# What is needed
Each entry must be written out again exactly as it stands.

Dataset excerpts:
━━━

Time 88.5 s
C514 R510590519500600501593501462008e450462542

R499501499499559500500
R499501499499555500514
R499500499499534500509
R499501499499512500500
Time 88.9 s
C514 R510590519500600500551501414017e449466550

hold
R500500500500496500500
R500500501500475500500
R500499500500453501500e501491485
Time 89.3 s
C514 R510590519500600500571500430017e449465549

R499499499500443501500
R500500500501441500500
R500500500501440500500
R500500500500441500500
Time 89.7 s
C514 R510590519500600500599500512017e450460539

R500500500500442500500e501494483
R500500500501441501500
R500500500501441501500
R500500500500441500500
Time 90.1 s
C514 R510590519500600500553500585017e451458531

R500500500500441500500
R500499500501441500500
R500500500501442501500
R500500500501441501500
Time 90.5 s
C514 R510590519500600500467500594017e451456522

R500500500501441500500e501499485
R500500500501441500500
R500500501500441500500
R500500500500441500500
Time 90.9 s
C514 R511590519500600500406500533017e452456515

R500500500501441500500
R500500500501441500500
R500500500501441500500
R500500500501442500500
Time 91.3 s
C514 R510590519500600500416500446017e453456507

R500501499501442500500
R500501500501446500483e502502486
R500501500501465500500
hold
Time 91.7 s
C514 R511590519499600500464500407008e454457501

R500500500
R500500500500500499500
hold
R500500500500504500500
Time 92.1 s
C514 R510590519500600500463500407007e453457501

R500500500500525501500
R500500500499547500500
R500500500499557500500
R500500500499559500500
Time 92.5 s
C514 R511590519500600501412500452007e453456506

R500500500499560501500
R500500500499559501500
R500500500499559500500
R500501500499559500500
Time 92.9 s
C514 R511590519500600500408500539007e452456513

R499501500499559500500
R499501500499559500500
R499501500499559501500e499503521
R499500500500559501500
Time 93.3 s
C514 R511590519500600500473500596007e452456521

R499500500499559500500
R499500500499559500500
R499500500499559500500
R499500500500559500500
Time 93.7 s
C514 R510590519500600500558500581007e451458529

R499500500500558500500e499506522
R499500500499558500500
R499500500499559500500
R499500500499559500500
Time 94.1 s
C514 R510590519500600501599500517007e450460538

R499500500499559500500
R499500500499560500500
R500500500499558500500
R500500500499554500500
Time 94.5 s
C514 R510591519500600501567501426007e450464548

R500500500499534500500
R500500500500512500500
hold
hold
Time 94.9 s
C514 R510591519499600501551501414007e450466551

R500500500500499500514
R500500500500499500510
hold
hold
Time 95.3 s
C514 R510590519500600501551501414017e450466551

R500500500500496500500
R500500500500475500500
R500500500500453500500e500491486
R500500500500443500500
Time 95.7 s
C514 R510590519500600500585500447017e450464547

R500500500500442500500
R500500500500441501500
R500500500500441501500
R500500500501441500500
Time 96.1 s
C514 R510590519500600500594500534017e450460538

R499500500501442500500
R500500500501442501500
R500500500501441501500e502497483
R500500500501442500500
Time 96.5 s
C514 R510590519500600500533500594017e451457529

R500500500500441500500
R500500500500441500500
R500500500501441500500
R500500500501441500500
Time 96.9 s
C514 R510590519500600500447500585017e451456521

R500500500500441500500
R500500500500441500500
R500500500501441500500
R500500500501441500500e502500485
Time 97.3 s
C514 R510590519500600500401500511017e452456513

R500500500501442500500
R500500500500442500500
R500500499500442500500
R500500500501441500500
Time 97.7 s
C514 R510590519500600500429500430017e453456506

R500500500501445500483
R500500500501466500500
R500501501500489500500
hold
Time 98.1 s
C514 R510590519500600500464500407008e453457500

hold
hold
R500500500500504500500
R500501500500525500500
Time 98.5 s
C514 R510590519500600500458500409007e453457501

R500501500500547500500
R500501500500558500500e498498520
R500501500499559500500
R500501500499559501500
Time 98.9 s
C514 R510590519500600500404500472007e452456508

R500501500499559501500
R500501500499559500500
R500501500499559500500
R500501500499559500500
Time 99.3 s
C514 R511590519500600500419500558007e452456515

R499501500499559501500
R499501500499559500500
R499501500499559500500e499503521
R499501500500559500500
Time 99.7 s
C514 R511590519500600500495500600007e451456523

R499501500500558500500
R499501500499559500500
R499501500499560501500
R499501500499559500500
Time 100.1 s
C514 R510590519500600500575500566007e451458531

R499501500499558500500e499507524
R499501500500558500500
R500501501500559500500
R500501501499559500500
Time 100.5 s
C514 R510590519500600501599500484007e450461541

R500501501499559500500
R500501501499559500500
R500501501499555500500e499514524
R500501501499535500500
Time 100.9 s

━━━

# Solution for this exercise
Time 88.5 s
C514 R510590519500600501593501462008e450462542

R499501499499559500500
R499501499499555500514
R499500499499534500509
R499501499499512500500
Time 88.9 s
C514 R510590519500600500551501414017e449466550

hold
R500500500500496500500
R500500501500475500500
R500499500500453501500e501491485
Time 89.3 s
C514 R510590519500600500571500430017e449465549

R499499499500443501500
R500500500501441500500
R500500500501440500500
R500500500500441500500
Time 89.7 s
C514 R510590519500600500599500512017e450460539

R500500500500442500500e501494483
R500500500501441501500
R500500500501441501500
R500500500500441500500
Time 90.1 s
C514 R510590519500600500553500585017e451458531

R500500500500441500500
R500499500501441500500
R500500500501442501500
R500500500501441501500
Time 90.5 s
C514 R510590519500600500467500594017e451456522

R500500500501441500500e501499485
R500500500501441500500
R500500501500441500500
R500500500500441500500
Time 90.9 s
C514 R511590519500600500406500533017e452456515

R500500500501441500500
R500500500501441500500
R500500500501441500500
R500500500501442500500
Time 91.3 s
C514 R510590519500600500416500446017e453456507

R500501499501442500500
R500501500501446500483e502502486
R500501500501465500500
hold
Time 91.7 s
C514 R511590519499600500464500407008e454457501

R500500500
R500500500500500499500
hold
R500500500500504500500
Time 92.1 s
C514 R510590519500600500463500407007e453457501

R500500500500525501500
R500500500499547500500
R500500500499557500500
R500500500499559500500
Time 92.5 s
C514 R511590519500600501412500452007e453456506

R500500500499560501500
R500500500499559501500
R500500500499559500500
R500501500499559500500
Time 92.9 s
C514 R511590519500600500408500539007e452456513

R499501500499559500500
R499501500499559500500
R499501500499559501500e499503521
R499500500500559501500
Time 93.3 s
C514 R511590519500600500473500596007e452456521

R499500500499559500500
R499500500499559500500
R499500500499559500500
R499500500500559500500
Time 93.7 s
C514 R510590519500600500558500581007e451458529

R499500500500558500500e499506522
R499500500499558500500
R499500500499559500500
R499500500499559500500
Time 94.1 s
C514 R510590519500600501599500517007e450460538

R499500500499559500500
R499500500499560500500
R500500500499558500500
R500500500499554500500
Time 94.5 s
C514 R510591519500600501567501426007e450464548

R500500500499534500500
R500500500500512500500
hold
hold
Time 94.9 s
C514 R510591519499600501551501414007e450466551

R500500500500499500514
R500500500500499500510
hold
hold
Time 95.3 s
C514 R510590519500600501551501414017e450466551

R500500500500496500500
R500500500500475500500
R500500500500453500500e500491486
R500500500500443500500
Time 95.7 s
C514 R510590519500600500585500447017e450464547

R500500500500442500500
R500500500500441501500
R500500500500441501500
R500500500501441500500
Time 96.1 s
C514 R510590519500600500594500534017e450460538

R499500500501442500500
R500500500501442501500
R500500500501441501500e502497483
R500500500501442500500
Time 96.5 s
C514 R510590519500600500533500594017e451457529

R500500500500441500500
R500500500500441500500
R500500500501441500500
R500500500501441500500
Time 96.9 s
C514 R510590519500600500447500585017e451456521

R500500500500441500500
R500500500500441500500
R500500500501441500500
R500500500501441500500e502500485
Time 97.3 s
C514 R510590519500600500401500511017e452456513

R500500500501442500500
R500500500500442500500
R500500499500442500500
R500500500501441500500
Time 97.7 s
C514 R510590519500600500429500430017e453456506

R500500500501445500483
R500500500501466500500
R500501501500489500500
hold
Time 98.1 s
C514 R510590519500600500464500407008e453457500

hold
hold
R500500500500504500500
R500501500500525500500
Time 98.5 s
C514 R510590519500600500458500409007e453457501

R500501500500547500500
R500501500500558500500e498498520
R500501500499559500500
R500501500499559501500
Time 98.9 s
C514 R510590519500600500404500472007e452456508

R500501500499559501500
R500501500499559500500
R500501500499559500500
R500501500499559500500
Time 99.3 s
C514 R511590519500600500419500558007e452456515

R499501500499559501500
R499501500499559500500
R499501500499559500500e499503521
R499501500500559500500
Time 99.7 s
C514 R511590519500600500495500600007e451456523

R499501500500558500500
R499501500499559500500
R499501500499560501500
R499501500499559500500
Time 100.1 s
C514 R510590519500600500575500566007e451458531

R499501500499558500500e499507524
R499501500500558500500
R500501501500559500500
R500501501499559500500
Time 100.5 s
C514 R510590519500600501599500484007e450461541

R500501501499559500500
R500501501499559500500
R500501501499555500500e499514524
R500501501499535500500
Time 100.9 s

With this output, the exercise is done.